The intimidation was insufficient to prevent a decisive victory for the Alianza. The courage of the voters–for example of the 5000 displaced tzotziles in Polho who returned to the polling booths of their original communities despite dangers of paramilitary violence– and the intense electoral observation (with about 4600 observers) overcame the PRI’s attempts at fraud.
EZLN redundant?
In December, when the governorship changes hands, Salazar will have the power to ask the president to withdraw the military from Chiapas. He will have the power to disarm and bring the paramilitaries to justice, to release the political prisoners, settle the land disputes, and provide resources for just development. What he will actually do remains to be seen.

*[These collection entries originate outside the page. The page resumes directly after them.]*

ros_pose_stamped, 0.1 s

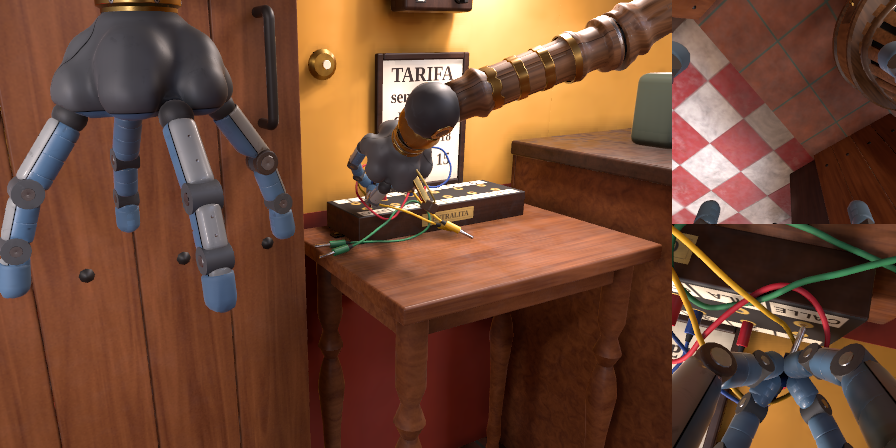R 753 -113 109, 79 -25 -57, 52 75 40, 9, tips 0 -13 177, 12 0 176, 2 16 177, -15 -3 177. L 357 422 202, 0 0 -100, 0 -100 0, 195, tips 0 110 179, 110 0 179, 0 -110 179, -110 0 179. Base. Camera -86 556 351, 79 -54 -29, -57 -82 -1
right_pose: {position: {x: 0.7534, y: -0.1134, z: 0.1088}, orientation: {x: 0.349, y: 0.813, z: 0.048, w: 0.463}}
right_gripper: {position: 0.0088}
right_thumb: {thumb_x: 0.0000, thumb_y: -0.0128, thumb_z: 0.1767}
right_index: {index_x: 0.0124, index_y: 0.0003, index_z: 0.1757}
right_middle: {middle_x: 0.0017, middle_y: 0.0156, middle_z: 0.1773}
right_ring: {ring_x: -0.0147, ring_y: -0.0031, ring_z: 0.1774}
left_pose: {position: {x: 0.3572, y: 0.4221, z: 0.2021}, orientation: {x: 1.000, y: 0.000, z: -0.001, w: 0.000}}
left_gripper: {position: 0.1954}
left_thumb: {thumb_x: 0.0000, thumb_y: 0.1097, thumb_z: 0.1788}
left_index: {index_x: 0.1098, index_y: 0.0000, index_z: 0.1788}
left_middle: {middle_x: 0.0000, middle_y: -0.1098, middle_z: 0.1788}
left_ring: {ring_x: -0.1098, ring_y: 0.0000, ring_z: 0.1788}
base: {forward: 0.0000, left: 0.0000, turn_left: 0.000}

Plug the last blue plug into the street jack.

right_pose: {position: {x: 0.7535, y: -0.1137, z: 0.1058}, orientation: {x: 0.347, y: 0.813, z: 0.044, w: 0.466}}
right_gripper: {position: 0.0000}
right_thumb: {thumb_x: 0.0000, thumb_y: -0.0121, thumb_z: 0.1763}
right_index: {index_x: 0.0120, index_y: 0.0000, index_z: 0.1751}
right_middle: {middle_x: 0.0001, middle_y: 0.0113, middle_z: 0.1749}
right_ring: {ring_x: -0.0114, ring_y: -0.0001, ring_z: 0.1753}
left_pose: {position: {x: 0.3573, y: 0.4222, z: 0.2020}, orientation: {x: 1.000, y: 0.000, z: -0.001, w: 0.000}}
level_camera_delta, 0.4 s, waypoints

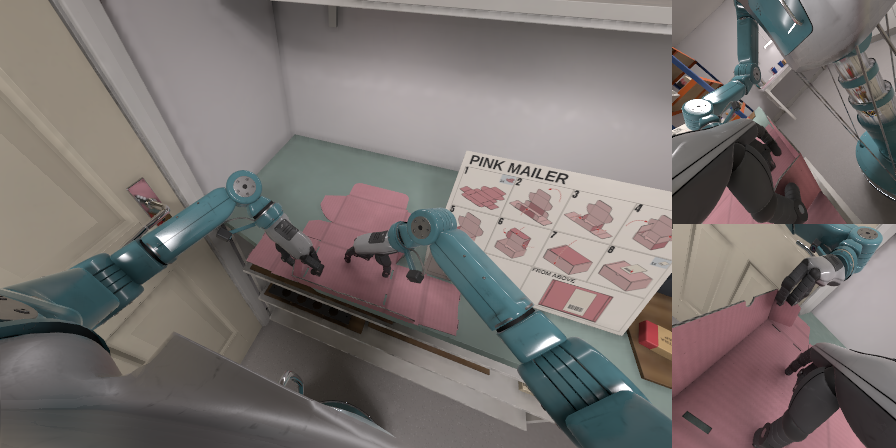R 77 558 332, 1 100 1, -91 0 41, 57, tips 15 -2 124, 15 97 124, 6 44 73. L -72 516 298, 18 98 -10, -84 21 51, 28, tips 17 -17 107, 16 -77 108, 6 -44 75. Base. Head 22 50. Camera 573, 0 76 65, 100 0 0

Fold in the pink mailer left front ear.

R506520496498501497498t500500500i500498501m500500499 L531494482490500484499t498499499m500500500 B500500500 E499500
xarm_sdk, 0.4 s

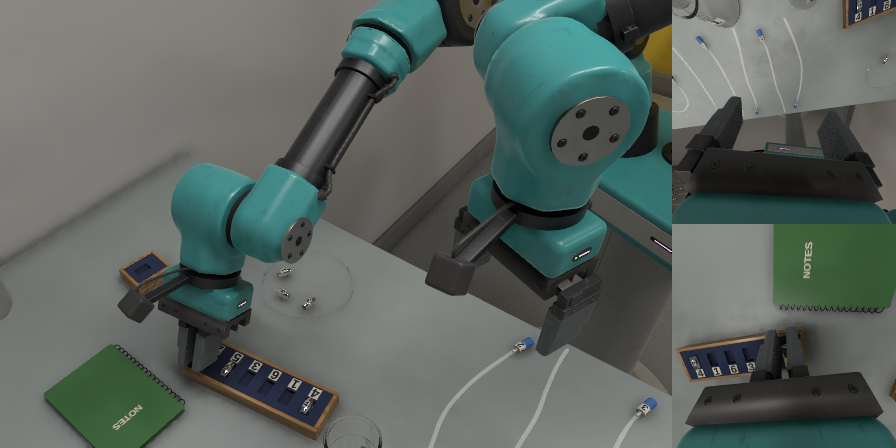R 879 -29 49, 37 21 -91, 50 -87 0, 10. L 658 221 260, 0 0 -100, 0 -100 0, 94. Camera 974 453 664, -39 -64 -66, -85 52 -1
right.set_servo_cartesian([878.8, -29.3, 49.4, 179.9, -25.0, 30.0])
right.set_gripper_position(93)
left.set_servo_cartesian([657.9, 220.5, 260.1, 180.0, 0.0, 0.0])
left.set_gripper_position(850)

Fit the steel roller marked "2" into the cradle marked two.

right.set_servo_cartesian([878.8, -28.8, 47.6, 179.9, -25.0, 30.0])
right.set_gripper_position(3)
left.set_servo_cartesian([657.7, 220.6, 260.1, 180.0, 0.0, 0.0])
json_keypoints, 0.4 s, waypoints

The first relatively fair and transparent elections in Chiapas’ history have been the occasion for a number of dubious claims about the future of the state and the Zapatistas. Historian Jean Meyer, author of Samuel Ruiz in San Cristobal, said in an interview with Proceso magazine that the EZLN will not last long after Salazar’s election, its leaders changing to civilian political leaders. Historian Carlos Tello (author of La rebelion en las Canadas) , in the same magazine (Proceso August 13, 2000) predicts the end of the EZLN in one year. The rebellion occurred, the claim goes, because all other avenues were closed. The elections show that new political spaces have opened up. The PRI has been defeated, making the EZLN unnecessary.
But the Zapatistas have always been fighting more than just the PRI. They’ve been fighting neoliberal economics that puts corporate values ahead of people’s. They’ve been fighting the expropriation and destruction of indigenous people. They’ve been fighting the marginalization, exploitation, and oppression of those without power. To reverse 500 years of colonization and genocide. If Salazar and Fox really do call off the war against them, the Zapatistas’ struggle will only be made easier. Predictions of the EZLN’s redundancy are extremely premature.